Talking to Emilia about her past felt natural, and good. She spoke to him as if he were a regular person and not one of the Seven. “How long were you there?”

“One year and one month,” she said, allowing herself a wry smile. “But it wasn’t because I was hopeless—though I felt like I’d lost hope of seeing anything green ever again, in that sea of mud.” She pulled an oilcloth from her sack and began to unfold it. From within it she pulled several lengths of dried fish, and leaned forward to hand half to Petro. Although just the day before he’d wished never to see the stuff again, he grabbed it and eagerly began to tear off bites of the briny, chewy meat with his teeth. At that moment, it tasted better than any feast. “It was because I was too good at tracking the sheep.”

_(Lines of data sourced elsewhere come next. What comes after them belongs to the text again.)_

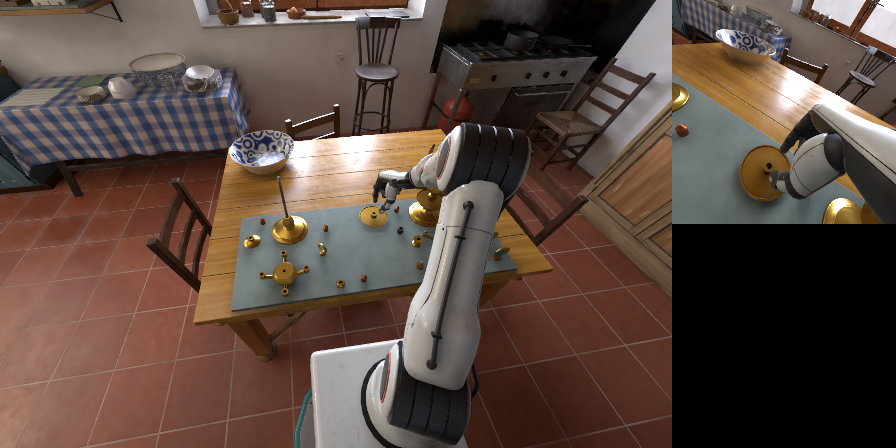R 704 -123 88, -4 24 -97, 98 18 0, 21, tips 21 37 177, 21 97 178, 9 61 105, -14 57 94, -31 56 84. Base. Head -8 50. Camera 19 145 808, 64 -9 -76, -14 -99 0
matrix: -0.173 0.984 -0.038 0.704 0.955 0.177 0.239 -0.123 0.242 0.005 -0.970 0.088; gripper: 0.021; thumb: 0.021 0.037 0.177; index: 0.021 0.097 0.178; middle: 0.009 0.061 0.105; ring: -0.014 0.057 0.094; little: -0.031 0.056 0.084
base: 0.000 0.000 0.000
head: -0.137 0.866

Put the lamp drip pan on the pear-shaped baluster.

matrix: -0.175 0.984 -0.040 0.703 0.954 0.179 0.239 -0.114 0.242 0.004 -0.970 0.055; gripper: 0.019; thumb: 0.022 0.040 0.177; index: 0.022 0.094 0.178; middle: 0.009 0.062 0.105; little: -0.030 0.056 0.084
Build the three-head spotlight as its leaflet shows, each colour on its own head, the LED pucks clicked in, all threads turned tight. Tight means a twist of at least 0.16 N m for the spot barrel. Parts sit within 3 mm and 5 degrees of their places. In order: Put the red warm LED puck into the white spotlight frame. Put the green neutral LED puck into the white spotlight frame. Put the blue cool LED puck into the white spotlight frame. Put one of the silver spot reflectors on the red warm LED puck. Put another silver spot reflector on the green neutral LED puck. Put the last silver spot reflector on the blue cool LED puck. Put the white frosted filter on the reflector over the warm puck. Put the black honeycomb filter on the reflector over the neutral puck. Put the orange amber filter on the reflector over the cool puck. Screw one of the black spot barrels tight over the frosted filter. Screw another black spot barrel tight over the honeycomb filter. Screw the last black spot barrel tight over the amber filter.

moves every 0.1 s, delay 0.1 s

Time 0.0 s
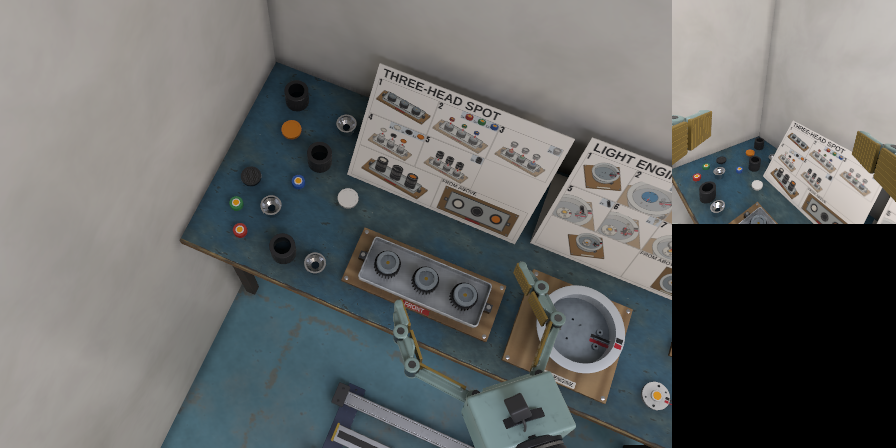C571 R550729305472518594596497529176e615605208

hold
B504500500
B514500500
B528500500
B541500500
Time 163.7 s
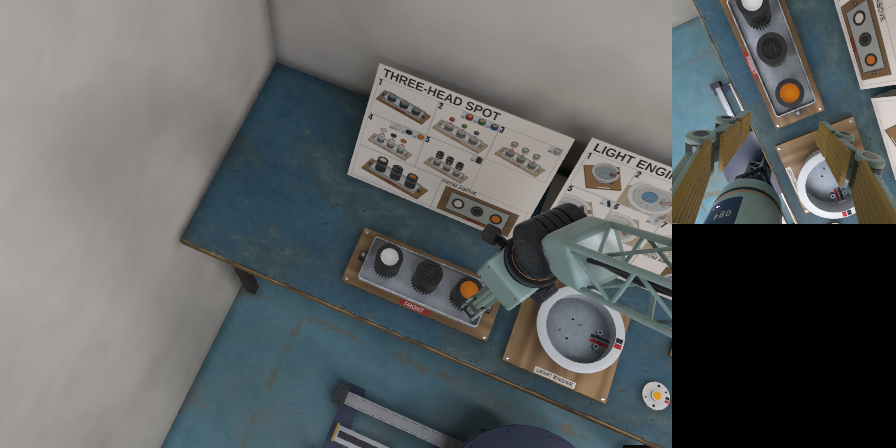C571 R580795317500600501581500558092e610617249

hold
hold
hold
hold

“Tracking them?” Petro had inhaled his first bite so quickly that he nearly choked. He cleared his throat. “Where would they go?”

“Anywhere. Everywhere. The gods created man and woman to have dominion over the kingdom of dumb creatures, and the sheep are the dumbest of them all.” She picked a fleck or a bone from her teeth and continued to nibble at her rations. “If there’s an opening in a gate, a sheep will force its way out. If there’s a cliff it shouldn’t climb, that sheep will climb it. If there’s a well to fall into, or a bramble bush to be caught in, or a wolf they shouldn’t find, they’ll fall, get caught, and get found. Well. At the outpost there was always one sheep or another getting out at night and doing something stupid, and the insula folk would be mighty complacent about it. What’s one sheep to them, more or less, when they had so many? Since there was aught else to do, I’d set out to find the animals myself.”

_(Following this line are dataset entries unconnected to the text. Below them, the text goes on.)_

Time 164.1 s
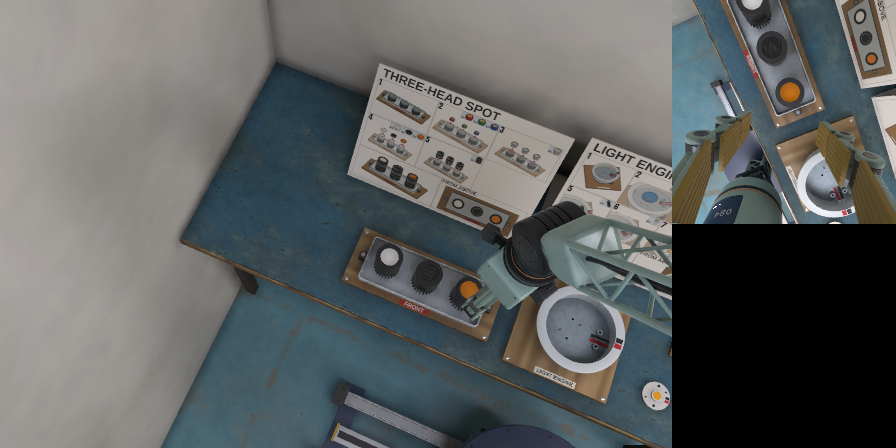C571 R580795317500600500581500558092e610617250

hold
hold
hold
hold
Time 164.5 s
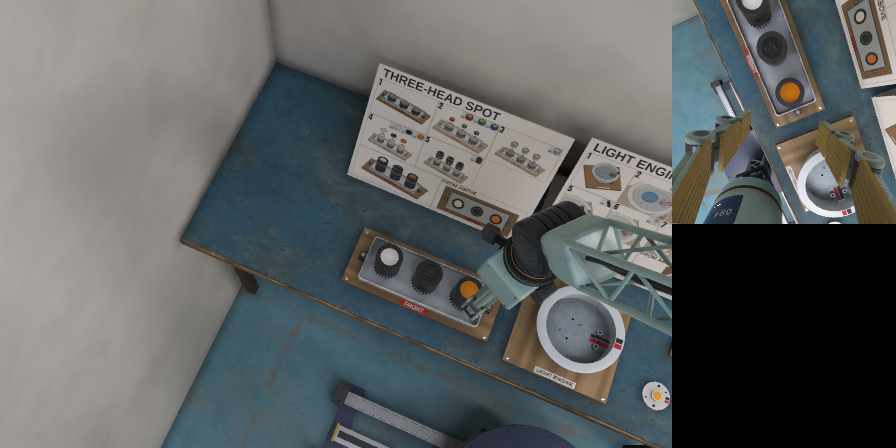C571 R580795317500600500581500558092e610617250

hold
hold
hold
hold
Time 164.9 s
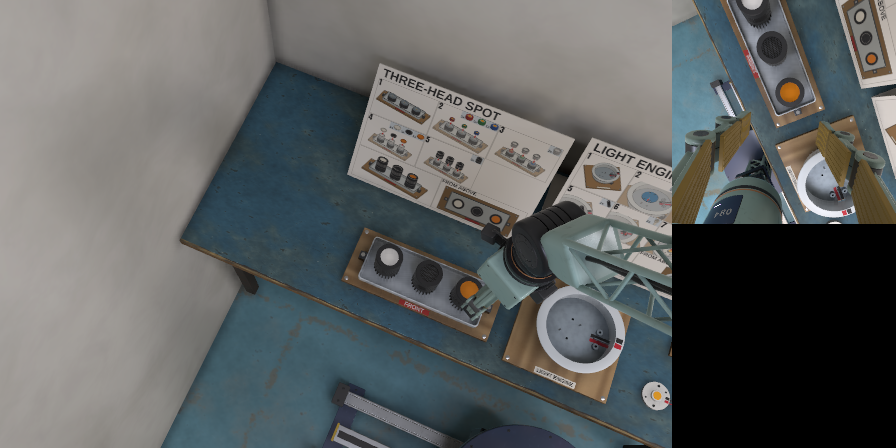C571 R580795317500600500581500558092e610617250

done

When Emilia smiled, as she did now, she was as attractive as Petro remembered her being in Eulo. She wasn’t pretty the way fine girls could be, as her features could only be described as starkly handsome. When her eyes twinkled with the memory of the sheep, though, she softened. Despite the grime on her face, she seemed to shine. To encourage her, Petro grinned a little himself. “Was it difficult?”

“Oh, at night it was. I’d make a game out of it. There were rules. If a sheep had been gone an hour, I only had an hour to locate it. If it had been gone two, I’d take two hours out of my sleep to find the thing. I got to the point that I knew what to look for, outside the clearings where they kept the bloody critters. I knew how they bent branches, where I’d find traces of their wool, what they’d stop to chew on along the way.” She finished off one of her rubbery fish snacks and started on the other. “I got good at it. I’m known for it, in fact.”

“What if they were out all night?”

Again she let loose with a quick grin that seemed to ease the hard edges of her face. “They never were.” It sounded more like a boast. “Of course, sheep have one advantage for tracking.”

“What’s that?”

“They leave piles of dung every thirty feet, or so it seems.”

Petro laughed a little. “It would be more convenient if humans did that, I imagine.”

“Oh, they do,” said Emilia with a completely straight face. “But only when they stop to take a break.”